Verstopfung in der Schwangerschaft: Hausmittel und sanfte Abführmittel

Bei einer Verstopfung sind schwangere Frauen oft verunsichert und ertragen die Verstopfung lieber, als mit einem falschen Abführmittel ein Risiko einzugehen. MICROLAX® ist seit Jahrzehnten ein in der Schwangerschaft bewährtes Arzneimittel, das auch Ihr Baby nicht belastet. Wir zeigen Ihnen vier Alternativen – sortiert nach der Schnelligkeit ihres Wirkeintritts.

Bewährt und sanft: 4 Abführmittel für Sie und Ihren Babybauch

Lokale Mittel: Sanft & schnell

Abführmittel, in Form von Miniklistieren, wirken sanft auf den verhärteten Stuhl im Enddarm. MICROLAX® ist beispielsweise als Abführmittel für Schwangere langjährig bewährt und wird dank der sehr guten Verträglichkeit sogar bei Säuglingen angewandt. Durch die lokale Wirkung im Enddarm ist ein Einfluss auf das Baby im Bauch nicht gegeben. Ein frühzeitiges Auslösen von Wehen ist nicht bekannt. Ein weiterer Vorteil: MICROLAX® wirkt meist schon nach 5 bis 20 Minuten.

Sauerkraut und Sauerkrautsaft: Mild & gesund

Rohes Sauerkraut oder Sauerkrautsaft helfen insbesondere auf nüchternen Magen bei leichten Verstopfungen. Die enthaltenen Milchsäurebakterien wirken wie ein probiotischer Drink und die Ballaststoffe regen zusätzlich die Verdauung an. Darüber hinaus ist Sauerkraut eine Vitaminbombe. Sie müssen jedoch mit leichten Blähungen rechnen. Die milde Wirkung setzt nach etwa sechs Stunden ein

Trockenfrüchte und Obstsäfte: Sanft & lecker

Trockenfrüchte sind als schmackhaftes und sanftes Abführmittel in der Schwangerschaft sehr beliebt – egal ob pur oder eingeweicht (zusammen mit dem Einweichwasser). Auch verschiedene Säfte, wie Pflaumensaft, Birnensaft oder Ananassaft, eignen sich dank Fruchtsäure, Pektinen und Ballaststoffen für sanftes Abführen. Die Wirkung tritt jedoch erst nach ein bis drei Tagen ein.

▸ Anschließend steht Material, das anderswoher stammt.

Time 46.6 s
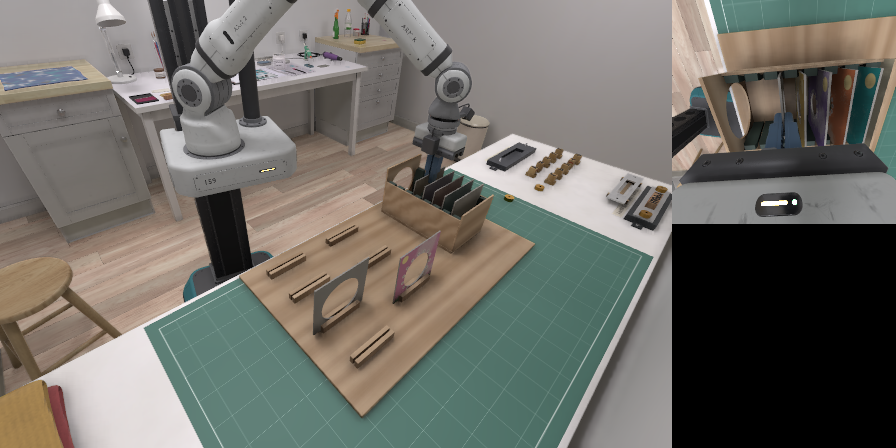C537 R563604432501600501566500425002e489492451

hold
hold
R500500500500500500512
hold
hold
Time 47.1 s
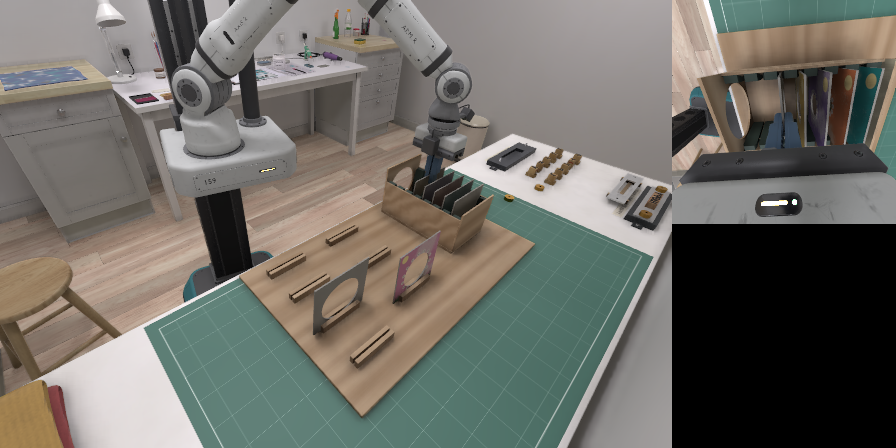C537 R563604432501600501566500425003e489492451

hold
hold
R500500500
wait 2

Quell- und Füllstoffe: Natürlich & vorbeugend

Quell- und Füllstoffe sind natürliche und unbedenkliche Abführmittel. Flohsamen, Weizenkleie oder Leinsamen quellen im Darm auf, wodurch der Stuhl weich, das Darmvolumen erhöht und die Darmtätigkeit angeregt wird. Trinken Sie über den Tag verteilt mindestens 2 Liter, damit die Samen quellen können. Beachten Sie jedoch, dass auch hier Blähungen auftreten können. Die Wirkung tritt nach ein bis drei Tagen ein, weshalb sich Quell- und Füllstoffe besonders gut zur Vorbeugung eignen.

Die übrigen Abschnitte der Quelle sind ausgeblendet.